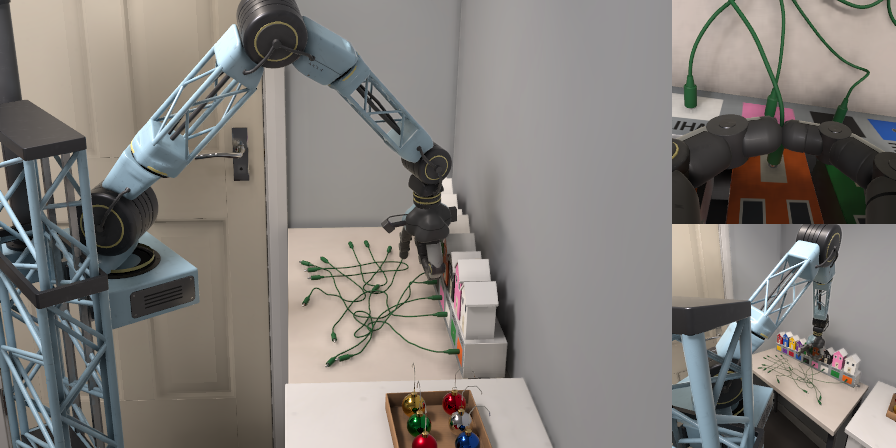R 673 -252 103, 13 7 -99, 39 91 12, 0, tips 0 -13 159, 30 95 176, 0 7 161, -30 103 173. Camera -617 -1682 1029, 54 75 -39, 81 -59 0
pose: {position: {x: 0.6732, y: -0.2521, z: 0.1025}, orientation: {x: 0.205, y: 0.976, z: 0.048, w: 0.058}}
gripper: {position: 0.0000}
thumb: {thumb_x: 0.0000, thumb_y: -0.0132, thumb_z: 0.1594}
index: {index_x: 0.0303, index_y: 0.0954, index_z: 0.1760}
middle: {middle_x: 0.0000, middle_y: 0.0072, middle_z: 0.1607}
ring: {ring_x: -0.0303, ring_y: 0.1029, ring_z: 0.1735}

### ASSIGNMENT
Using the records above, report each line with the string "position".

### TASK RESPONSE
pose: {position: {x: 0.6732, y: -0.2521, z: 0.1025}, orientation: {x: 0.205, y: 0.976, z: 0.048, w: 0.058}}
gripper: {position: 0.0000}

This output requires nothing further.